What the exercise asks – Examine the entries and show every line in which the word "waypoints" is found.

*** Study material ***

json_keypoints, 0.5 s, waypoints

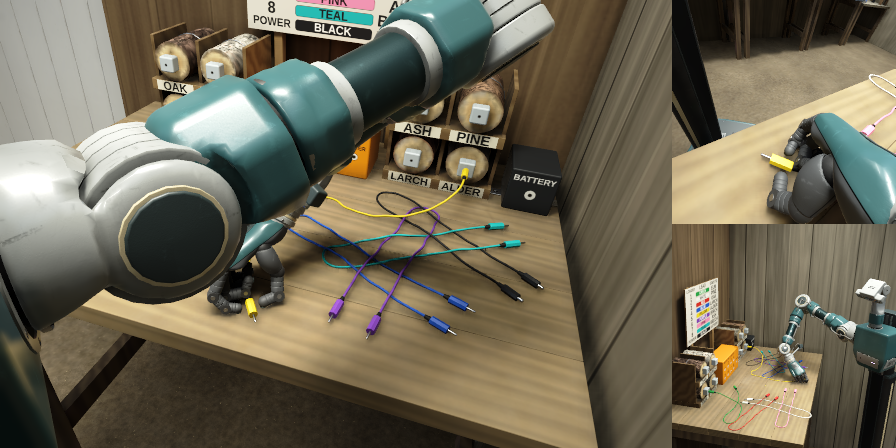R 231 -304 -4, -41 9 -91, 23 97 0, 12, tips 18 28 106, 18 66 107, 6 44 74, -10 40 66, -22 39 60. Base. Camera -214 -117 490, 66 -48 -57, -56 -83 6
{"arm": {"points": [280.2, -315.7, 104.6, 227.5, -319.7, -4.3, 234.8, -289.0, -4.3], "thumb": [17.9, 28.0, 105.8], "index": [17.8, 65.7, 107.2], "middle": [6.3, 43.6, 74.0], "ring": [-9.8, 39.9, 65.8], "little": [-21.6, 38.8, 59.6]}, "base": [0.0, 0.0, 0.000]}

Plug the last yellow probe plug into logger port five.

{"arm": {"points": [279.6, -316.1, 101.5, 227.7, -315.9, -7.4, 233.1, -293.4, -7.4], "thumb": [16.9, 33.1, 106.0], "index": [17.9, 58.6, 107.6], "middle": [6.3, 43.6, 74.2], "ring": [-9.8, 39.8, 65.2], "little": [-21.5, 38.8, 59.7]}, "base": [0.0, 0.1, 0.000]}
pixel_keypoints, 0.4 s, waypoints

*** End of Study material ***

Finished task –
json_keypoints, 0.5 s, waypoints
pixel_keypoints, 0.4 s, waypoints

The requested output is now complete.